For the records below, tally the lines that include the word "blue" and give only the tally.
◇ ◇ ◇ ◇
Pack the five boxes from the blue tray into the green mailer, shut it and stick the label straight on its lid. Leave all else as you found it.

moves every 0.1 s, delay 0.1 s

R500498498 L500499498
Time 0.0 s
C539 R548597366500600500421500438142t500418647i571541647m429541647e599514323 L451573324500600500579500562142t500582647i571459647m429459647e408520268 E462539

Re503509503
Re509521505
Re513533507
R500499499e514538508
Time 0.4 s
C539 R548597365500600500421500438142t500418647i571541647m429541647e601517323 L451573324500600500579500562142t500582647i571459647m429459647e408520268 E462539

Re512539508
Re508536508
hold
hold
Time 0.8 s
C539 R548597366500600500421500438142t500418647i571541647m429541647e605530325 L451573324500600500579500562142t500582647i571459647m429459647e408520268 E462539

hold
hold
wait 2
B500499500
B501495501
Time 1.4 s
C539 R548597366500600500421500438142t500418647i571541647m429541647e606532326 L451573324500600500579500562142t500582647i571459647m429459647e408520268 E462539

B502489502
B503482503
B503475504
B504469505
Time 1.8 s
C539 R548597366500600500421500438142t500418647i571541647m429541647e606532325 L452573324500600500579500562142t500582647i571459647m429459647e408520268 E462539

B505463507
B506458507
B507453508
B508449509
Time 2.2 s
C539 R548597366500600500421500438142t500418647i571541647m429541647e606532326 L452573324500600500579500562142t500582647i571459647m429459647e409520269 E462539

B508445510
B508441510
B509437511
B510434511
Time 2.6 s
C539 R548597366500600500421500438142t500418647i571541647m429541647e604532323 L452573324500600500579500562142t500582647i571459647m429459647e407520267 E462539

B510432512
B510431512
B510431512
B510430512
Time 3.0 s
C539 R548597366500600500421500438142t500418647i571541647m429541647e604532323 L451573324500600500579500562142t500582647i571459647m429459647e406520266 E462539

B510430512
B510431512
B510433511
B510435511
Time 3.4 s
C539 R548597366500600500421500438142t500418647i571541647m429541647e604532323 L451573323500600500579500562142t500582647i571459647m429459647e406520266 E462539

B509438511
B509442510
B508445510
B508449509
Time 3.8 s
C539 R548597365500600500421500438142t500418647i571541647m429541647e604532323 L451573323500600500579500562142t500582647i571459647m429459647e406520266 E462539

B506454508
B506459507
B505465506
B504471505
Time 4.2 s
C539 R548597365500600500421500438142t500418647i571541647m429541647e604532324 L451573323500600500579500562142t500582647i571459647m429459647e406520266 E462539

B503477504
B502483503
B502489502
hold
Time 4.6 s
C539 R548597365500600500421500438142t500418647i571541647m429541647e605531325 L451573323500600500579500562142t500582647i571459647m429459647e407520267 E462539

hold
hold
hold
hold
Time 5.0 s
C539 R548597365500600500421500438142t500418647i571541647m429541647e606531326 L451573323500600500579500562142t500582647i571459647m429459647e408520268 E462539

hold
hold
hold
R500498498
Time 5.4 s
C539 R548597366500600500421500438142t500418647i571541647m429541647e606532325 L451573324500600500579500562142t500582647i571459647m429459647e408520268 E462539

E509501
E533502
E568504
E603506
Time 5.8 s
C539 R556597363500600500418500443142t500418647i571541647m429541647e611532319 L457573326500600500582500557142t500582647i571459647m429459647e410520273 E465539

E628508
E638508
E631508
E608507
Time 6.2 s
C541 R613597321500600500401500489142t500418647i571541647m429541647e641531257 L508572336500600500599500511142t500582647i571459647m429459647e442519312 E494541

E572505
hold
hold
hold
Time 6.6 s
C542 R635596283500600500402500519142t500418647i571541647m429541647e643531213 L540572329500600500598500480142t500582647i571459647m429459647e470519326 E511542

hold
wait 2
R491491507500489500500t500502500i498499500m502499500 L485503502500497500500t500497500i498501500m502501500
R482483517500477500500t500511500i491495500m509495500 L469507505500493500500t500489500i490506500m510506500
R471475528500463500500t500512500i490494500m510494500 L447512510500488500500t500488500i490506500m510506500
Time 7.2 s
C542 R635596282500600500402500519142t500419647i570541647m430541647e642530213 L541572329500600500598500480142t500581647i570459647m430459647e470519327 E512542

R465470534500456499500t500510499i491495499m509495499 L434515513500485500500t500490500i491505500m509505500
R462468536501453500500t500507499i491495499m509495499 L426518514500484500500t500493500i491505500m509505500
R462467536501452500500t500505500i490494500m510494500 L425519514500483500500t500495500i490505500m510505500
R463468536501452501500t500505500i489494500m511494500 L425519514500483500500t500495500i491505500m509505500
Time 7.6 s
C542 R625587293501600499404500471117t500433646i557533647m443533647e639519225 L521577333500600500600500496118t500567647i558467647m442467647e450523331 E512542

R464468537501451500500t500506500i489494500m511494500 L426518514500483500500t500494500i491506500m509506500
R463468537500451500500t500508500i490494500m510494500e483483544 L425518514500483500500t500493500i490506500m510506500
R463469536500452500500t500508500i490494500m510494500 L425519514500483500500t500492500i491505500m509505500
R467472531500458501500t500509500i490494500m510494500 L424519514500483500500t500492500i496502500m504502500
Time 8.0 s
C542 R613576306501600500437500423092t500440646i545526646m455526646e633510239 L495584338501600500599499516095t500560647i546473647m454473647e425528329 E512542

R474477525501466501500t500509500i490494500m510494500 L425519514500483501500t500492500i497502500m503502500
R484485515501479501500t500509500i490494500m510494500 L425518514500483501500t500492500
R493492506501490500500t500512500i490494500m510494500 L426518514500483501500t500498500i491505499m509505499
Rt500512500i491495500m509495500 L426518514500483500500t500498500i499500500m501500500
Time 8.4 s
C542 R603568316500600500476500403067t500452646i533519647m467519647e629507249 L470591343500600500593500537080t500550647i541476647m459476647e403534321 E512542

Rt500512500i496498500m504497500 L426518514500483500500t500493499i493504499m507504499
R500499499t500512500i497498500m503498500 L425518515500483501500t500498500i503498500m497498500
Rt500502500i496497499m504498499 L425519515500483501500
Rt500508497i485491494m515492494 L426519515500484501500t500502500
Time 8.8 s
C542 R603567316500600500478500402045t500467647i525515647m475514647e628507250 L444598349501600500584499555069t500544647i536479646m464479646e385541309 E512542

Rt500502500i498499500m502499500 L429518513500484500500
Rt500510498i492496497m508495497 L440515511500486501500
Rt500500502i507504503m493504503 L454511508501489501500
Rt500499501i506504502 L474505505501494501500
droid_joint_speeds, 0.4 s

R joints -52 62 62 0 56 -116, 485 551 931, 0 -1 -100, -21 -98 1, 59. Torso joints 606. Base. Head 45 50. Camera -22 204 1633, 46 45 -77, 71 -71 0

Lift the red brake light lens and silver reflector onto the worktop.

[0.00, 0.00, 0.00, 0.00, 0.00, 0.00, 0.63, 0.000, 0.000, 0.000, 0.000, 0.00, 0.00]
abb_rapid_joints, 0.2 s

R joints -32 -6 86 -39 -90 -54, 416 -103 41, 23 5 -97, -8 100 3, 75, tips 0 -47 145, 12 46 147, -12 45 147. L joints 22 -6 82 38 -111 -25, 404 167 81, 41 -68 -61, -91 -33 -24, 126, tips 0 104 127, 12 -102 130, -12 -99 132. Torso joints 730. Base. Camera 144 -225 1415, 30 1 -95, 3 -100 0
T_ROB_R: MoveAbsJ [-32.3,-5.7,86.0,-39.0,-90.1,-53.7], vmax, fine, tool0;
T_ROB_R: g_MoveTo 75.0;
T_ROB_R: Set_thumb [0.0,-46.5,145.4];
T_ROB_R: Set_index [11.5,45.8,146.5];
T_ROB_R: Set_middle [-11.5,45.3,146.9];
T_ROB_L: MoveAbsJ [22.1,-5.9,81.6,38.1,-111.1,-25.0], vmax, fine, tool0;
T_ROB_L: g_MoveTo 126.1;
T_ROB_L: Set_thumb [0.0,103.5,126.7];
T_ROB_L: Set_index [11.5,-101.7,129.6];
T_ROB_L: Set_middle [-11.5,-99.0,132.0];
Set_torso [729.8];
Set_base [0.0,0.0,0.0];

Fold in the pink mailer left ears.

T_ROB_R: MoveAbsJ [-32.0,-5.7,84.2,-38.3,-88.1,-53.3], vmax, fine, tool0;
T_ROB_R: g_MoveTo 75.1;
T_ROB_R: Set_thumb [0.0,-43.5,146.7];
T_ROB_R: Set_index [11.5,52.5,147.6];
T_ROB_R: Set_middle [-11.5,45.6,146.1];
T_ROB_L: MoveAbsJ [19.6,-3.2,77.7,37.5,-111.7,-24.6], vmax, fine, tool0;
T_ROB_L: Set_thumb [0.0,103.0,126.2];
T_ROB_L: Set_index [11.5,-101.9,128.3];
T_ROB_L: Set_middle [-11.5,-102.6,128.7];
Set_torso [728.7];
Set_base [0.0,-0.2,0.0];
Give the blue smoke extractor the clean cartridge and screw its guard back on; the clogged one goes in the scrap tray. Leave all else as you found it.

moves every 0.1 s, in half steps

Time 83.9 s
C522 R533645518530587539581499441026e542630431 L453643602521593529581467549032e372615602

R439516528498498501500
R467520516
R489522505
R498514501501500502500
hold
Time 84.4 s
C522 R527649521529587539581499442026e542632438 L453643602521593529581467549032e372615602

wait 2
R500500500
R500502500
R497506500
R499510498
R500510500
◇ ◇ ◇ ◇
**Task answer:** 2